Here’s what I ended up with:

The kazoo

I searched “jumbo kazoo” on Google and bought the first thing that popped up. It ended up being a pack of these Chochkees brand 8″ kazoos from Amazon. I knew that, at least for the first prototype, I would want as much room as possible to fit the electronics inside. The size didn’t end up being too ridiculous so I never swapped it out.

The microcontroller

I knew I’d need something small and fast, since I would be piping audio in, processing it, and then piping it back out in almost real-time. I reached for the Seeed Studio Xiao ESP32-S3 because it’s super small, supports I2S for audio I/O, and can be clocked at 240MHz! As a bonus, it has built-in support for Bluetooth Low Energy, which I was able to leverage for some extra functionality — more on that later.

Speaker and amplifier

I ended up using one of these mini oval speakers and a MAX98357-based I2S amplifier from Adafruit. Both were perfectly sized to slide inside the mouth of the kazoo. I ripped out the kazoo’s buzzy plastic membrane (in the circular port at the top) and hot-glued the speaker in its place.

Battery and charger

I used a cylindrical 2200mAh lithium ion battery that I found on Adafruit. I ran that through SparkFun’s LiPo Charger/Booster board, which provides a steady 5V to power both the amplifier and microcontroller. It has a built-in on-off switch and Micro USB port for charging, both very handy for this project.

Pitch correction algorithm

I used an implementation of the Yin algorithm for fundamental frequency estimation. I’m going to be honest — I don’t understand how it works under the hood! I didn’t even really try to, because it worked so well right out of the box. It seems to be both fast and accurate.

For pitch correction, I made slight tweaks to RobSmithDev’s implementation which was originally written to run on the (considerably less powerful!) Arduino Uno. But the Yin algorithm can only determine the frequency of what’s being played, not the frequency of the note that should be played. I added an additional step to the algorithm that takes the output of Yin and selects a desired frequency based on a set musical scale.

The microphone

This was the part of the project I spent the most time getting right, and it ultimately defined how the entire thing came together. After some false starts with analog electret microphones, I ended up using a cheap, generic INMP441 breakout module. At first it might seem like a bad choice — the INMP441 is an omnidirectional MEMS microphone, which means that it is designed to be relatively sensitive and pick up sound from all around. I needed it to pick up sound from my mouth and only my mouth, from a very short distance. In fact, I realized that the only way I was going to be able to isolate the sound of my humming completely from the speaker output and resonant kazoo body was to completely eliminate the distance between mouth and microphone — I decided to literally put the microphone inside my mouth!

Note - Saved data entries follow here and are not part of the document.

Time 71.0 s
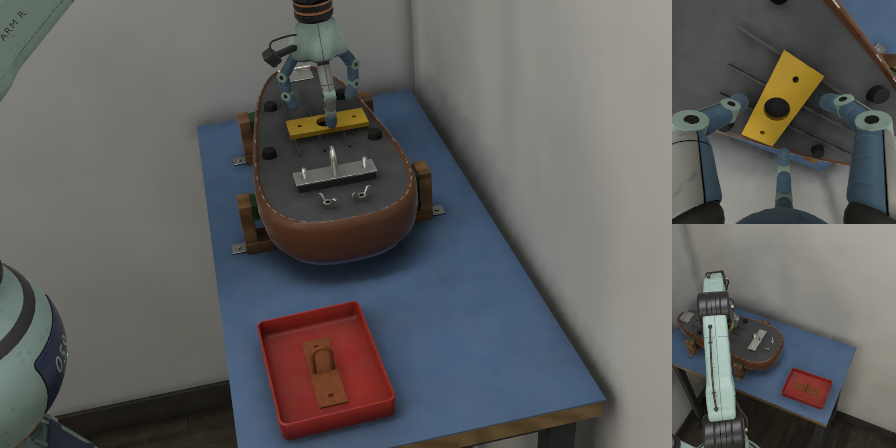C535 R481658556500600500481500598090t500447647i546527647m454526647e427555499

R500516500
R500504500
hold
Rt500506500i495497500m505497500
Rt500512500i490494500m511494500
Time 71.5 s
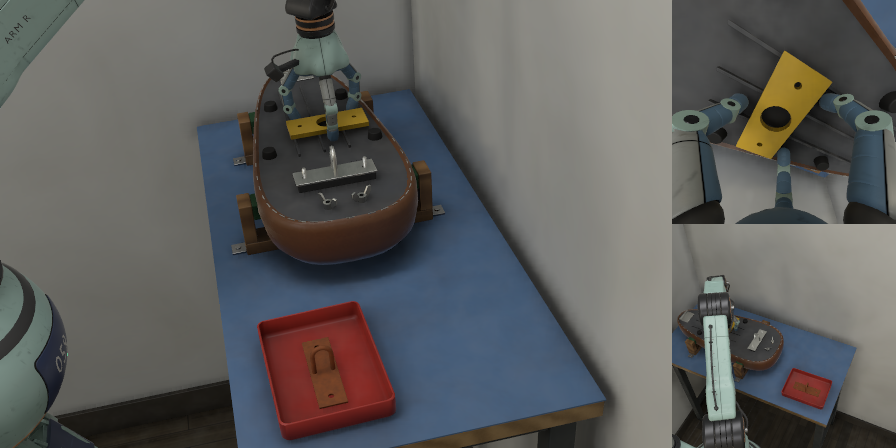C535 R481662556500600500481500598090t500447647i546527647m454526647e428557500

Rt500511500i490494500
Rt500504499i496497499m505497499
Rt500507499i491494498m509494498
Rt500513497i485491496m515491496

To make this possible, I wrapped the INMP441 in soft foam to dampen the sound a bit, and then I 3D printed an enclosure to go around that to keep my drool out. Note that I am using PETG and hot glue for the enclosure but I don’t recommend putting either of those things in your mouth.

The trick

It turns out that if you stick a microphone in your mouth, run the sound through some pitch correction, and then out through a tiny speaker embedded within a kazoo … it doesn’t really sound like a kazoo anymore! So instead of using the actual audio from the microphone, the speaker actually emits a synthesized sawtooth wave playing at the frequency provided by the pitch-correction algorithm. A sawtooth waveform is very easy to generate and, frankly, sounds exactly like a perfectly played kazoo!

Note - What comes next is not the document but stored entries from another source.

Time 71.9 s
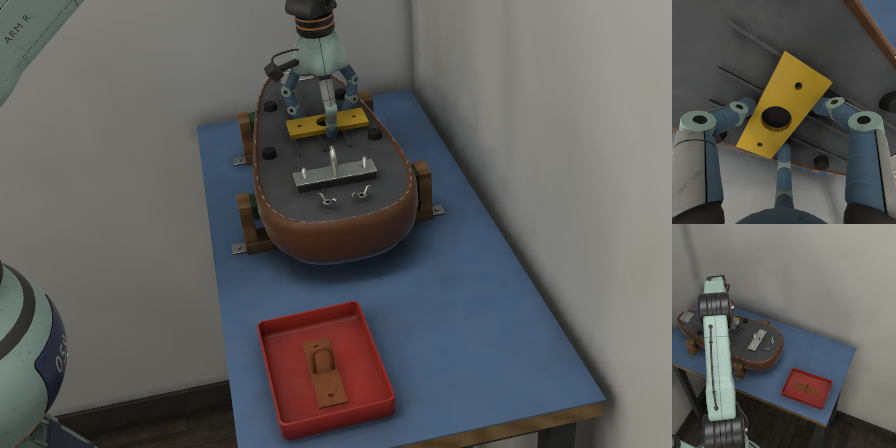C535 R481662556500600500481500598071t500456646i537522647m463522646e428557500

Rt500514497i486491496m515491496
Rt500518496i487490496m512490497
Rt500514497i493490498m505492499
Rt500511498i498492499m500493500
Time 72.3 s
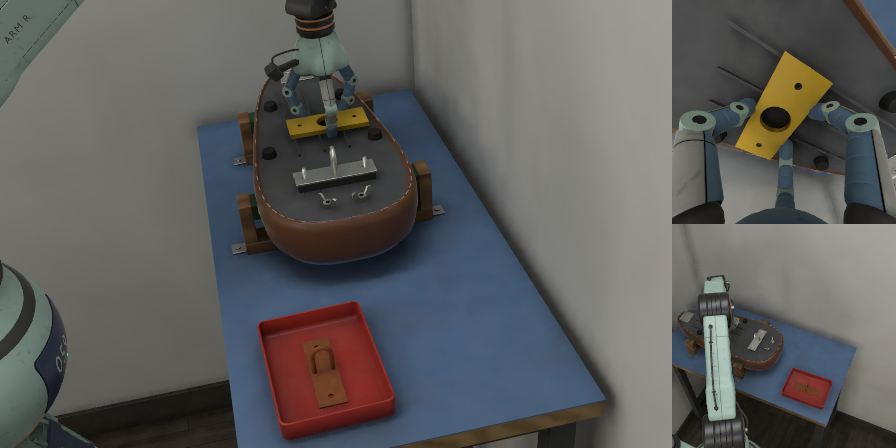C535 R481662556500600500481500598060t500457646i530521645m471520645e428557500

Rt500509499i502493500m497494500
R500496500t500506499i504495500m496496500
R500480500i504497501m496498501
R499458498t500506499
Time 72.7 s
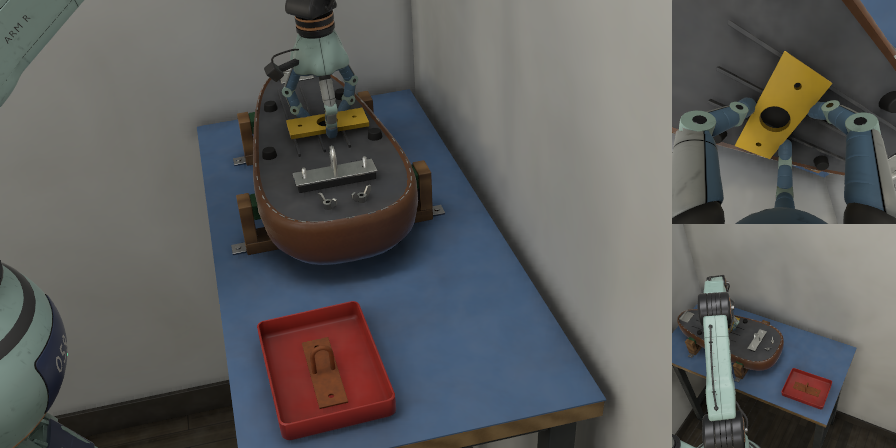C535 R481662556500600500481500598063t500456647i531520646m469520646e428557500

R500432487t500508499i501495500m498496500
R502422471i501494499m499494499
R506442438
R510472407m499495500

This solution was tough for me to swallow at first — it felt like cheating. The sound wasn’t really my voice! But I realized that I had tried it the “hard” way and it was just … worse. From a player/listener standpoint, the synthesized version sounded more like a kazoo, and it was way easier to control. It’s sometimes hard as an engineer to sacrifice technical “purity,” even when it doesn’t benefit your project in any way — especially when you share your work broadly. But ultimately, you can’t let the opinions of those who’ll fuss about how something is made prevent you from making something.

The bonus

Bluetooth! I mentioned earlier that the ESP32-S3 has built-in BLE support. Since my “Autotune Kazoo” project eventually morphed into a “voice controlled synthesizer” project, I decided to take full advantage. I added code to allow the kazoo to send MIDI note messages based on the output of the Yin algorithm. These are sent over BLE to a host computer and can be used to control any software synthesizer or sampler!

And the connection runs in the opposite direction as well — you can send MIDI notes out from your digital audio workstation and play them through the kazoo’s internal synth. It’s pretty hilarious to set the kazoo down and have it appear to play itself.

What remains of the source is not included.